11:26C'est ça le sujet, c'est que nous payons 30 années de désarmement budgétaire en Europe,
11:33y compris en France.
11:35Nous payons une situation où les Américains continuent à dépenser 70%
11:44de la totalité des dépenses de l'OTAN.
11:47Bref, nous payons le prix d'une servitude consentie depuis des années.
11:53Pierre Lelouch.
11:54C'est tout masqué derrière l'ambition européenne.
11:56Avant de vous laisser filer, ma dernière question,
11:59vous qui avez vu quand même les choses de manière assez juste jusqu'à présent,
12:03comment on s'en sort maintenant ? Que peut-il se passer ?
12:06Comment vous voyez les choses ?
12:08Eh bien, la priorité, c'est d'éviter de croire la pire des erreurs.
12:13Ce serait de croire que la solution est à Bruxelles.
12:15La solution, elle est d'abord chez nous, dans la capacité de notre pays de se ressaisir,
12:22de consentir l'effort nécessaire pour redevenir une puissance qui pèse sur les affaires de l'Europe.

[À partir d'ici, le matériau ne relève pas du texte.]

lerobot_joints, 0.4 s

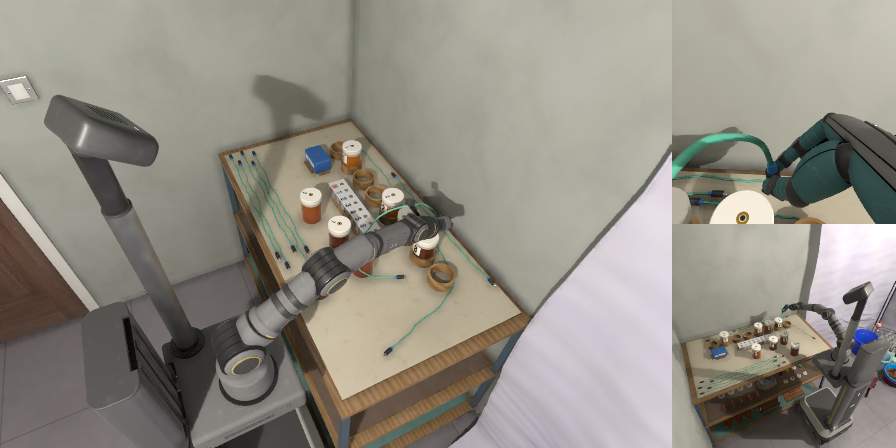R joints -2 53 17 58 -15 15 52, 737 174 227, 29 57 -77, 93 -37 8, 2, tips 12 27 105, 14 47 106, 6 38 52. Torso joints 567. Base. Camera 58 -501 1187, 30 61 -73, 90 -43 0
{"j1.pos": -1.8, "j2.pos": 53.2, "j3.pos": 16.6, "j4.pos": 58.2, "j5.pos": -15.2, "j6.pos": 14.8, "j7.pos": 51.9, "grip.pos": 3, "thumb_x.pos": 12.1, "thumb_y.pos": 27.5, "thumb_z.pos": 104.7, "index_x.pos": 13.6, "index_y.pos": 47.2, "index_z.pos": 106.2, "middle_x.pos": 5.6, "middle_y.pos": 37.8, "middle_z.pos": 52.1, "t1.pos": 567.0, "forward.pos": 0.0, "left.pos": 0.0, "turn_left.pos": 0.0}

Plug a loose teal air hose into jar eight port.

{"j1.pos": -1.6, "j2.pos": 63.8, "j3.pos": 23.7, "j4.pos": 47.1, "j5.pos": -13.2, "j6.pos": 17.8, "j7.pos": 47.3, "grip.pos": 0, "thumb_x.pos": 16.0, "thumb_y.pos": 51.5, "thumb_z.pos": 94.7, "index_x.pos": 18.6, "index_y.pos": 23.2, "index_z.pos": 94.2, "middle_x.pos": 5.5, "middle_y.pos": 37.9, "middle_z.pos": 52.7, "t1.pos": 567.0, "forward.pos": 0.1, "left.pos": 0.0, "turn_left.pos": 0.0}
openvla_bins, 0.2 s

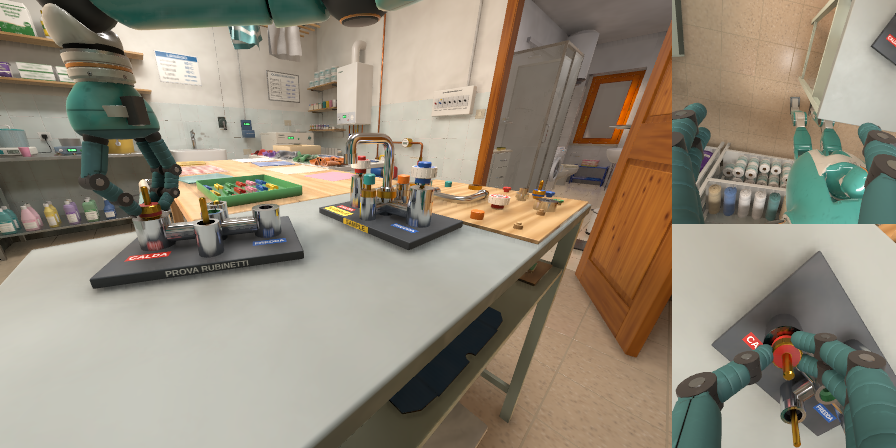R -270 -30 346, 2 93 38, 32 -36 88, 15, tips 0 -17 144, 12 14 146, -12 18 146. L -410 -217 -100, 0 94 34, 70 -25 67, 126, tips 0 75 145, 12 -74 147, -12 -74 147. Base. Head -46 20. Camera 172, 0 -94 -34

12:27Il faut souhaiter que d'autres pays les plus importants fassent la même chose,
12:31et alors nous pouvons espérer repeser sur les affaires de notre continent.
12:37Mais espérer que c'est par des laïus et des promesses vides qu'on va s'en sortir,
12:42ce serait la pire des choses.
12:44Ma crainte, si vous voulez, c'est que les dirigeants européens
12:48n'aient pas compris ce à quoi ils nous ont amenés,
12:53et continuent à faire comme d'habitude, c'est-à-dire rien.
12:56C'est ça ma crainte.
12:57Et si c'est ça qui se passe, alors nous verrons un basculement de l'Europe dans tout à fait autre chose,
13:03c'est-à-dire que nous allons devenir un protectorat américain, d'un côté, avec une menace russe de l'autre.
13:10Nous vivons un moment de bascule dans l'histoire de l'Europe,
13:14qui est le produit, je vous le dis, de trois décennies de légèreté.
13:19Plus des erreurs accumulées pendant cette guerre d'Ukraine,
13:23dont je persiste à dire qu'elle aurait pu être évitée, qu'elle aurait pu être stoppée,
13:28au lieu d'aboutir à cette situation épouvantable où un million de personnes,
13:32un million de tués et blessés des deux côtés, et un pays complètement ravagé.
13:37Merci Pierre Lelouch, je rappelle le nom de votre livre,
13:41Grenage, la guerre d'Ukraine et le basculement du monde, aux éditions Odile Jacob.